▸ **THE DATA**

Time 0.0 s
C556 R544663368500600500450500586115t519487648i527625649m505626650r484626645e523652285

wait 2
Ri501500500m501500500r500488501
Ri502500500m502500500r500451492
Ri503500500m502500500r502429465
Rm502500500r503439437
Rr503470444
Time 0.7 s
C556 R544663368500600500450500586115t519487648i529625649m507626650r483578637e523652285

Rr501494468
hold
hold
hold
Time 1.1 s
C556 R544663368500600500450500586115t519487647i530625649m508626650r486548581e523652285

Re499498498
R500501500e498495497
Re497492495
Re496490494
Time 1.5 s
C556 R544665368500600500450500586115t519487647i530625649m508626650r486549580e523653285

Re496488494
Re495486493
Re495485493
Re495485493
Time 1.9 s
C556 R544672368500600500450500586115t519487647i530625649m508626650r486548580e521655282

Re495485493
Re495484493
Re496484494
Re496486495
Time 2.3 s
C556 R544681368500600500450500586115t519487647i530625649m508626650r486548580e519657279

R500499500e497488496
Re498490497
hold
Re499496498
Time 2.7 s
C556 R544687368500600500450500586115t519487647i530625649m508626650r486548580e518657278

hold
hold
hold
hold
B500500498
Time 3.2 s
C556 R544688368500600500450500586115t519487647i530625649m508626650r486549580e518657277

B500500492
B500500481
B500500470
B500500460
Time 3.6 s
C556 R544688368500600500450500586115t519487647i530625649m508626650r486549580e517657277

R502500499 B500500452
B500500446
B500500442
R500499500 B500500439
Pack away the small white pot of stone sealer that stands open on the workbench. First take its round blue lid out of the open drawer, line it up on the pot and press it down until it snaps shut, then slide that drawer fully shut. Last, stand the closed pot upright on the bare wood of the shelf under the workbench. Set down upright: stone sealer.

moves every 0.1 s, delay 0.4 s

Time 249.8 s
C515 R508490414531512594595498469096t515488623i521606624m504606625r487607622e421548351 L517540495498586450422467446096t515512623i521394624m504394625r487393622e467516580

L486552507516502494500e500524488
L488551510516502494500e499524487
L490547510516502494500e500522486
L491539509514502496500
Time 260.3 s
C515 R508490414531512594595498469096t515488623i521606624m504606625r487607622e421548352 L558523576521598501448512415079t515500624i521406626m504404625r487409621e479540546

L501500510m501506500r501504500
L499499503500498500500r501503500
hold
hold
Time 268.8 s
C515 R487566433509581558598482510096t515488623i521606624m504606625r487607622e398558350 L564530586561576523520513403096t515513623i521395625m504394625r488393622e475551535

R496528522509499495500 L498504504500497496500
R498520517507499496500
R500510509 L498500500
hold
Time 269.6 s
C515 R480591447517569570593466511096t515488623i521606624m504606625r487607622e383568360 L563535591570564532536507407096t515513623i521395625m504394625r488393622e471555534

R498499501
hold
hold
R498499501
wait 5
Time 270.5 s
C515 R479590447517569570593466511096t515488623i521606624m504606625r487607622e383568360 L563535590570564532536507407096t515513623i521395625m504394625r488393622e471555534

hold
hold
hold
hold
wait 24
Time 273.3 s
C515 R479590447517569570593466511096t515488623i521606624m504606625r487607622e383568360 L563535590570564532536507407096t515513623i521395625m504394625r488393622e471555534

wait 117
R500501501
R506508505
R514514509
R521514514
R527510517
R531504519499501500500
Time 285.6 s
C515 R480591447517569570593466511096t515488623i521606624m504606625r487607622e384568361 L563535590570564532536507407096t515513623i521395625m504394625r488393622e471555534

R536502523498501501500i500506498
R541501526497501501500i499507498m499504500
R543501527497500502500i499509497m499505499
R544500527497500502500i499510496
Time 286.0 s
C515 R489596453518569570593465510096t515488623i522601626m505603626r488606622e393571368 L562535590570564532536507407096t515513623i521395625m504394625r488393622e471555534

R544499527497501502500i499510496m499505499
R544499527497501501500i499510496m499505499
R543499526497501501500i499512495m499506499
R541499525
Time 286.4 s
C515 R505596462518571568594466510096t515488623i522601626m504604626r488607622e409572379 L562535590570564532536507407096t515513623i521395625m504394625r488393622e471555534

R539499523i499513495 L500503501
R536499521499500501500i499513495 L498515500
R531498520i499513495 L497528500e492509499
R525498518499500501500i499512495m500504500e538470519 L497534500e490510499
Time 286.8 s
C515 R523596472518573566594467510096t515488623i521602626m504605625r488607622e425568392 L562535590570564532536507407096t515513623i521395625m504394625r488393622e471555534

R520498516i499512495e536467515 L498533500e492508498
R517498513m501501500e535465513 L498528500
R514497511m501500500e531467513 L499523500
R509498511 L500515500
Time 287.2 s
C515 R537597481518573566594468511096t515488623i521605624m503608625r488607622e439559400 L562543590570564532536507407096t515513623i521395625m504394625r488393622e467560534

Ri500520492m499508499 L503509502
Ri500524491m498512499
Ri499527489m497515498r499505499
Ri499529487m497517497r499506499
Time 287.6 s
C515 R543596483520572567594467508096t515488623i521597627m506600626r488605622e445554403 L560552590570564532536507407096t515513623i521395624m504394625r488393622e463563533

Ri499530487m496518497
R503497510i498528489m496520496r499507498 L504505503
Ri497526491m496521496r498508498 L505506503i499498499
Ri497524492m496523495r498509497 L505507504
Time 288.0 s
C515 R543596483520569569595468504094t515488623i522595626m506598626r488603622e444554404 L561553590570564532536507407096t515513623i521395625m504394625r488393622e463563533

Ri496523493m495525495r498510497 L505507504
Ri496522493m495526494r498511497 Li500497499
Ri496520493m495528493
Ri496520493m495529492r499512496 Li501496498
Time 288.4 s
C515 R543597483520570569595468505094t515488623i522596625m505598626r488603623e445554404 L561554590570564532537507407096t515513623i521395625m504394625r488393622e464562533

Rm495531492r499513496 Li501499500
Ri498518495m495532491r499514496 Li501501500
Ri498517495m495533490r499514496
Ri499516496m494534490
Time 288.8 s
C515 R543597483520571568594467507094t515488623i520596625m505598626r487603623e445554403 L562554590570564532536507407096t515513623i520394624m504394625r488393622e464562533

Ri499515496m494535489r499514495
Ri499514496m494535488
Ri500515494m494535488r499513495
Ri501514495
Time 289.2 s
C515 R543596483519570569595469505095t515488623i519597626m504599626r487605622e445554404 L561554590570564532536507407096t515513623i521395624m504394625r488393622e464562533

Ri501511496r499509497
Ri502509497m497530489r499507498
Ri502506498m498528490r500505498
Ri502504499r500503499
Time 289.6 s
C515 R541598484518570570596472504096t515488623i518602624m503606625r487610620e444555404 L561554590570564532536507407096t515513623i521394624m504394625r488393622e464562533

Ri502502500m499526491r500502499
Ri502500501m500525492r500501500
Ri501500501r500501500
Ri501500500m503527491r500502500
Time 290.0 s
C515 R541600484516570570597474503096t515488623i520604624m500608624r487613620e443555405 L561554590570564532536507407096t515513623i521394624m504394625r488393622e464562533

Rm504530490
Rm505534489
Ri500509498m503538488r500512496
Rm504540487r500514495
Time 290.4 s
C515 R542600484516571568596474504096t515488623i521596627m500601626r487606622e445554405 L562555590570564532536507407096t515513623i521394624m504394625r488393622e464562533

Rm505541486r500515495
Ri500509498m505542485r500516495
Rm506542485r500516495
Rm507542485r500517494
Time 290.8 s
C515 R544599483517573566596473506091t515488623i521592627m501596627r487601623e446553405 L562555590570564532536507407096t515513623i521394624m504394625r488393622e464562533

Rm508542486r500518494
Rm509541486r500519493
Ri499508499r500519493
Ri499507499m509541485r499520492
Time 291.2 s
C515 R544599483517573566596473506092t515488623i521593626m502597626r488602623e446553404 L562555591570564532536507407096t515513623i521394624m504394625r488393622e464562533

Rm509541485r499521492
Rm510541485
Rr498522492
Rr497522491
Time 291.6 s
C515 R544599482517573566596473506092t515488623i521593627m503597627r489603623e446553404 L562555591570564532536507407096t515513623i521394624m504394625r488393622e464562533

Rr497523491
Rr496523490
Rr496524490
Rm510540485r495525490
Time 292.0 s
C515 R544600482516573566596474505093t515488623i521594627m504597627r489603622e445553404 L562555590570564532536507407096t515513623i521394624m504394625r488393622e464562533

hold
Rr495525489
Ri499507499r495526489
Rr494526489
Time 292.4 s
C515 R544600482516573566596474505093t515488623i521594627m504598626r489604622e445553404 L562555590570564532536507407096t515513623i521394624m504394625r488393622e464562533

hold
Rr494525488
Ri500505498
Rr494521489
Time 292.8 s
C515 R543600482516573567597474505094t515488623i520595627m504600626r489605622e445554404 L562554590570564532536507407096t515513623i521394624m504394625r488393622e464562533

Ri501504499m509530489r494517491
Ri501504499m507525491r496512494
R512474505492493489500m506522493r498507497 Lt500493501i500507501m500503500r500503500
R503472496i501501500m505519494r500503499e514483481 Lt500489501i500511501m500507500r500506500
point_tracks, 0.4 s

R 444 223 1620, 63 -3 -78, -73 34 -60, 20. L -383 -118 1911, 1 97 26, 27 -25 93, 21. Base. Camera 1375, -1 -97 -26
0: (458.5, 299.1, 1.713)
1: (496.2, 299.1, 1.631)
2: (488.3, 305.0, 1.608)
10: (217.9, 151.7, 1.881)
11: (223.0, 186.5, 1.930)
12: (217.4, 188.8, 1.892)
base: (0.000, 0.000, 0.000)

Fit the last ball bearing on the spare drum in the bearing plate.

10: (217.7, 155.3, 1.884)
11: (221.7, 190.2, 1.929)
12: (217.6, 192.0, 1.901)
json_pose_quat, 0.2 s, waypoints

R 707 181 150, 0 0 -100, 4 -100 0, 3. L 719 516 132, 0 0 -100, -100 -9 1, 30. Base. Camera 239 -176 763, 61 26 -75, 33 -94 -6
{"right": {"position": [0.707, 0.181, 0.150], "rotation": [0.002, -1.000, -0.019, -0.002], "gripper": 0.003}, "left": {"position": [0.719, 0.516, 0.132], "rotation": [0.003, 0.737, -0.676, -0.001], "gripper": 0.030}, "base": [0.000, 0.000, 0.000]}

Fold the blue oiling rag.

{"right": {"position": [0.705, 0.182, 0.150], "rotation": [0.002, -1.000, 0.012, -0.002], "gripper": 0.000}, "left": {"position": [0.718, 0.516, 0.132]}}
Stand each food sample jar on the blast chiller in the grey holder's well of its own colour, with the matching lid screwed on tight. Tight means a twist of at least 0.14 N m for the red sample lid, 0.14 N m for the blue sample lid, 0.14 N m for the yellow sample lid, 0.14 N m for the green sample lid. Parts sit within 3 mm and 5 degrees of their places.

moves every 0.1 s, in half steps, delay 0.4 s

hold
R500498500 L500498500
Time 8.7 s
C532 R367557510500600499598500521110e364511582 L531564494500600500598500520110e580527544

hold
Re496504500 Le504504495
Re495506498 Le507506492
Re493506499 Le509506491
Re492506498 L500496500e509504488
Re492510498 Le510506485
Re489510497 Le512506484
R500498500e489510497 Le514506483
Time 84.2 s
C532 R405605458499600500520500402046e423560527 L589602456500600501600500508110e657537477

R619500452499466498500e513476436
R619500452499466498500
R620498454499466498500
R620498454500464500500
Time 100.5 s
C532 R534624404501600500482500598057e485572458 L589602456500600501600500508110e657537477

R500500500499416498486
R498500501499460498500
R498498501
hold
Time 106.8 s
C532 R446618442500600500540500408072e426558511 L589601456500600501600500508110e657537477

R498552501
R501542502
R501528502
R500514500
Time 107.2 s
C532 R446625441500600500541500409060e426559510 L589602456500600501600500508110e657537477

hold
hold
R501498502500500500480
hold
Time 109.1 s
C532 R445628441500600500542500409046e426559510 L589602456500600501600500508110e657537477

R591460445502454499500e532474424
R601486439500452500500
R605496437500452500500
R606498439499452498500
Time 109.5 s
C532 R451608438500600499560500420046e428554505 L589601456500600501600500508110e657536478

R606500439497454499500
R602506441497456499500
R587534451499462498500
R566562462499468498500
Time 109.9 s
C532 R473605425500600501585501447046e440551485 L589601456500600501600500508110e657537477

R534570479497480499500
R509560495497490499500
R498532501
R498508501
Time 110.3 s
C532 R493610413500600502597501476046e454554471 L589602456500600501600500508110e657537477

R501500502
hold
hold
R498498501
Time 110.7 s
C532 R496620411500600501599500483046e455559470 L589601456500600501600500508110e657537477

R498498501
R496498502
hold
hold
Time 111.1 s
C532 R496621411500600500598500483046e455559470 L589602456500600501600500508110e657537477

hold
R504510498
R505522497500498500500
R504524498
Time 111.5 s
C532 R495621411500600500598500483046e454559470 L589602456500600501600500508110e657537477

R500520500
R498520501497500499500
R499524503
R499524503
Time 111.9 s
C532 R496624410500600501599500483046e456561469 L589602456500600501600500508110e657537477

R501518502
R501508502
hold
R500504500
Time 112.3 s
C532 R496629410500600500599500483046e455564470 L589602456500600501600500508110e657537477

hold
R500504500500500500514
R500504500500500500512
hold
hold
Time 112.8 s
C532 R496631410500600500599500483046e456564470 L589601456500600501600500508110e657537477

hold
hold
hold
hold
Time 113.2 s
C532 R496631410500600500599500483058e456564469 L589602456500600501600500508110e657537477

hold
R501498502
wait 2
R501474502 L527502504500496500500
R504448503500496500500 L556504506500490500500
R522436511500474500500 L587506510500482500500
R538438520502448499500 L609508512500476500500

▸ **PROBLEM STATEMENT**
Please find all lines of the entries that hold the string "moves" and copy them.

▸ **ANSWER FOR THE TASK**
moves every 0.1 s, delay 0.4 s
moves every 0.1 s, in half steps, delay 0.4 s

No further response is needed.